Chagas affects more than 10 million people annually and has been termed a serious threat as there is no current vaccine or effective cure once its symptoms have manifested.

Research from UCR Professor of Entomology Christiane Weirauch’s lab provides a comprehensive review of animal hosts, including the newly discovered tayra, a weasel-like animal common in the Americas, and details on how the 152 species of kissing bugs contribute to the spread Chagas. The purpose of this research is to find out how the disease is transmitted in rural environments.

The study, led by biology major Anna Georgieva and graduate student Eric Gordon, involved the use of PCR (polymerase chain reaction, a process used to amplify DNA) and multiple database collections to gather extensive molecular data as to what types of kissing bugs transmit the disease via blood transmission to animal hosts.

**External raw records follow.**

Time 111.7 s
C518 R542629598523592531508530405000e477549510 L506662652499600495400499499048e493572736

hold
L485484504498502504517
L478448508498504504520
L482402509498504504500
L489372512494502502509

This will support efforts to control the spread of the disease particularly in poor and rural populations exposed to those types of animal hosts.

According to Gordon, education and pesticide application around homes has helped reduce the impact of kissing bugs associated with homes and domestic animals, but now the real problem is controlling the rural hosts.

Gordon emphasizes that controlling Chagas disease starts with handling the bioaccumulation of the parasite in certain carnivores near the top of the food chain. The problem arises when kissing bugs also feed on these carnivores, as has occurred for the tayra in the study.

If a vaccine becomes available in the future, wild animal hosts are good candidates to target for immunization to halt the natural spread of the parasite and potentially help to eradicate the pathogen.

It is suggested to take precautions by spraying against pests semi-annually or annually to prevent kissing bugs that target sylvatic hosts (hosts that produce saliva). Handling raccoons, tayras, weasels or any similar hosts, even if they are dead, can lead to transmission of the disease. It is recommended to call professionals for proper disposal.